My DS4 started at the nursery attached to a primary school in September. He is one of two Black children in his class, both boys, although there are other ethnic minority children in the class.
Towards the end of September, DS started saying one of the teacher helpers (teaching assistant?) was consistently and continually calling him by the other boys name. He was really bothered by it, as in his words "My name is not A, it's B".
DS has a name which reflects our heritage, the other Black child has an English origin name. I had previously advised his class teacher of how to pronounce his name (phonetically, it's not particularly difficult), and she was fine with it, and has been since day 1.

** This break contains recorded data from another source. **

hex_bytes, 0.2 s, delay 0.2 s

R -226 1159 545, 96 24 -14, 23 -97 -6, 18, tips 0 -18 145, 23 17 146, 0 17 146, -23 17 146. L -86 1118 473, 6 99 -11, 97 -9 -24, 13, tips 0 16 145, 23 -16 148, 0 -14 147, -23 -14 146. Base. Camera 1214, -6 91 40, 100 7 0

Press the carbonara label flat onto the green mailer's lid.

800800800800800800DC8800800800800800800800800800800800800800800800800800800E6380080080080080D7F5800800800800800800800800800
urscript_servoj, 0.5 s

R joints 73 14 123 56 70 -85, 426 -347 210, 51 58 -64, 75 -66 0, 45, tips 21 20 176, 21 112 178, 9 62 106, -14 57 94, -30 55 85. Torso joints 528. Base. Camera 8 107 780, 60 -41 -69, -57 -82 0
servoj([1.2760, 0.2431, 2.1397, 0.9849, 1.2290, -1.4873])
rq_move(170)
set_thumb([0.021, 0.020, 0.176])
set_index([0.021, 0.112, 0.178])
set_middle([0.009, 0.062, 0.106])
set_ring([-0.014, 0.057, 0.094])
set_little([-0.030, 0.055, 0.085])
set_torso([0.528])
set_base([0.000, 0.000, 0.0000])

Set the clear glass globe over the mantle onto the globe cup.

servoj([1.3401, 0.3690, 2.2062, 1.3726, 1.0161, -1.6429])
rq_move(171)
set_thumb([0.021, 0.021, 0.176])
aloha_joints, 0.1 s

I emailed the class teacher to raise the issue, and her response was that she would address it with the teacher helper, though I should note that from time to time, teachers get a child's name wrong.
My thought was that if I spoke to her first, and nothing was done, there'd be no record of the initial conversation. Since the email with the teacher, DS has mentioned that the teacher helper now calls him by his actual name, so all good.
I also have a name which reflects our heritage, and having been born and raised in London, and experienced this growing up. While my parents were amazing, as they were first generation from our home country, I never mentioned things like this to them, thinking it would be a bother.
DH did not think I should have emailed the school. His thought was that I should have spoken to the teacher casually about it in the first instance, then if it wasn't dealt with, email them.
My question is whether I am projecting my own experiences onto my DS, whether the misnaming was the issue that I considered to be, and whether you would have raised it, in email or otherwise?